Does that cloud provider if I’m using AWS or something? Do I understand all the settings between AWS and Azure for example so that I can store this database out there securely?

You would be amazed at the number of leaks of data that have come simply because people set up clouds incorrectly. And so if we’re going to set up a cloud, it isn’t secure all by itself automatically. We have to understand implementation and understand how we’re going to set that up.

We talked about under the terms of service, how that sometimes you’ll read cloud terms of services where it says the cloud provider is not responsible for your data. And so if that data is lost, that is on you if that happens.

Because of that, I would be sure and backup all my cloud data. If you’re running Microsoft 365, you’ve got OneDrive, you’ve got e-mail, you’ve got calendars and contacts. I would still back all of those things up, even though they’re in the cloud, because you don’t know what’s going to happen.

We had an instant not too long ago. It wasn’t one of the big ones, it was more like a second tier cloud provider, where a bunch of e-mail data was lost from that for that organization because that cloud provider lost it.

I would backup cloud data.

Backups are not that expensive. They are cheap anymore. If you wanna talk about backups, give us a call. We can help you figure that out.

But I would back up my cloud data so that it’s available someplace else besides just within the vendor’s cloud.

And probably the third thing I would do if I’m going to go and set up some kind of a cloud service, particularly in Google Cloud platform, AWS, Azure or even some kind of SaaS application, I would consider having a third party review. Get another set of eyes out there on it to look at it and to see whether or not we’ve done what we need to do to build out a security-first implementation in using that particular cloud platform.

Well, there’s no doubt cloud platforms have brought a lot of new availability to organizations and a lot of new capabilities to organizations. There are a lot of good things and I’m sure at all, I’m not saying don’t ever use the cloud, rather they’re part of life today and they can do a lot of good things.

But as you do it, let me encourage you to think through. Don’t just assume because clouds are so easy to use, that they’re safe and they’re secure. And automatically everything’s fine.

It’s not.

And many times the responsibility is on you to configure things and get it right so that your data is secured.
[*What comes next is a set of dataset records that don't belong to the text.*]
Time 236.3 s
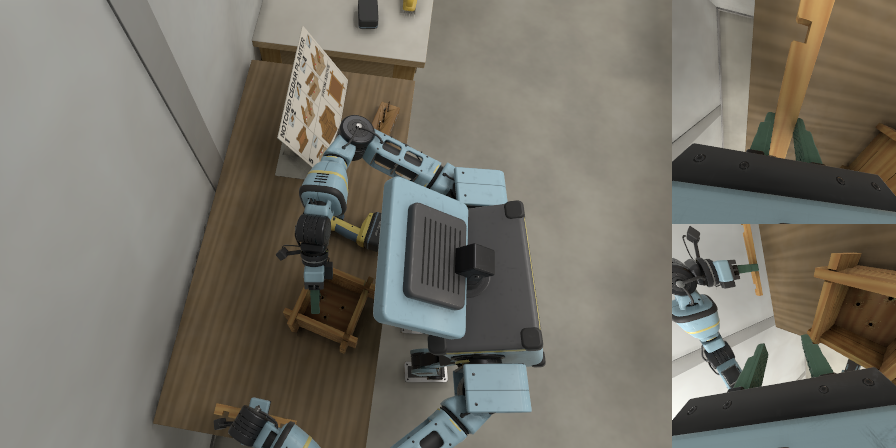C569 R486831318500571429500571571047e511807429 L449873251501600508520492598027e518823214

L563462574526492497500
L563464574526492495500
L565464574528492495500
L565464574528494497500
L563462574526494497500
If you end up with questions about how to do this, feel free to get in contact with us. You can see some e-mail address, phone number. We’d love to hear from you.

If you’re watching this later on YouTube or something, feel free to contact us if you have questions and we’d be happy to discuss with you as we would love to help you learn to get your digital clouds under control so that all of the data from your organization is secure and they’re running in an environment with security first.

All right.

Hey everybody. Thank you very much for stopping by and watching this.

We appreciate it.

We’ll see you next month on the next episode. All right, goodbye.